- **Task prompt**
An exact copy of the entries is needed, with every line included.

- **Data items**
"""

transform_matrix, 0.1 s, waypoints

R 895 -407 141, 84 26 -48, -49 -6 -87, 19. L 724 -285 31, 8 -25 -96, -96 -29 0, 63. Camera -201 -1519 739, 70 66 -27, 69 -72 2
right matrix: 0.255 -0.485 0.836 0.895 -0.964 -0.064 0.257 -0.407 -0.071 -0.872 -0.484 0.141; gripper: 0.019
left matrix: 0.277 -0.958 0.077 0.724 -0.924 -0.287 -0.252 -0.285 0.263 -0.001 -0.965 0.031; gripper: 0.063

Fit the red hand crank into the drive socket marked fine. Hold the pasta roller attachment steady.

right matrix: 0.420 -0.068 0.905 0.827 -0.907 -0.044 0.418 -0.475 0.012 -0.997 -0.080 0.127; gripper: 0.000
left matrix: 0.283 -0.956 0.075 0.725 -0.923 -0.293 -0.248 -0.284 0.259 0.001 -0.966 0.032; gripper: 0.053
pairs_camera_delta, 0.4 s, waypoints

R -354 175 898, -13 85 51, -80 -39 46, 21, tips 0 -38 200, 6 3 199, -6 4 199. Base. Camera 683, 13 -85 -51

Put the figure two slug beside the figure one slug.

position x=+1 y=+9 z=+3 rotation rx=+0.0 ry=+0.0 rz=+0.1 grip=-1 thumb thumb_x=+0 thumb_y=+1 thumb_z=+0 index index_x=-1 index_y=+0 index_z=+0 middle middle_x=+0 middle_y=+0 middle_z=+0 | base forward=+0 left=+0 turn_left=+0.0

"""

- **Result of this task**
transform_matrix, 0.1 s, waypoints

R 895 -407 141, 84 26 -48, -49 -6 -87, 19. L 724 -285 31, 8 -25 -96, -96 -29 0, 63. Camera -201 -1519 739, 70 66 -27, 69 -72 2
right matrix: 0.255 -0.485 0.836 0.895 -0.964 -0.064 0.257 -0.407 -0.071 -0.872 -0.484 0.141; gripper: 0.019
left matrix: 0.277 -0.958 0.077 0.724 -0.924 -0.287 -0.252 -0.285 0.263 -0.001 -0.965 0.031; gripper: 0.063

Fit the red hand crank into the drive socket marked fine. Hold the pasta roller attachment steady.

right matrix: 0.420 -0.068 0.905 0.827 -0.907 -0.044 0.418 -0.475 0.012 -0.997 -0.080 0.127; gripper: 0.000
left matrix: 0.283 -0.956 0.075 0.725 -0.923 -0.293 -0.248 -0.284 0.259 0.001 -0.966 0.032; gripper: 0.053
pairs_camera_delta, 0.4 s, waypoints

R -354 175 898, -13 85 51, -80 -39 46, 21, tips 0 -38 200, 6 3 199, -6 4 199. Base. Camera 683, 13 -85 -51

Put the figure two slug beside the figure one slug.

position x=+1 y=+9 z=+3 rotation rx=+0.0 ry=+0.0 rz=+0.1 grip=-1 thumb thumb_x=+0 thumb_y=+1 thumb_z=+0 index index_x=-1 index_y=+0 index_z=+0 middle middle_x=+0 middle_y=+0 middle_z=+0 | base forward=+0 left=+0 turn_left=+0.0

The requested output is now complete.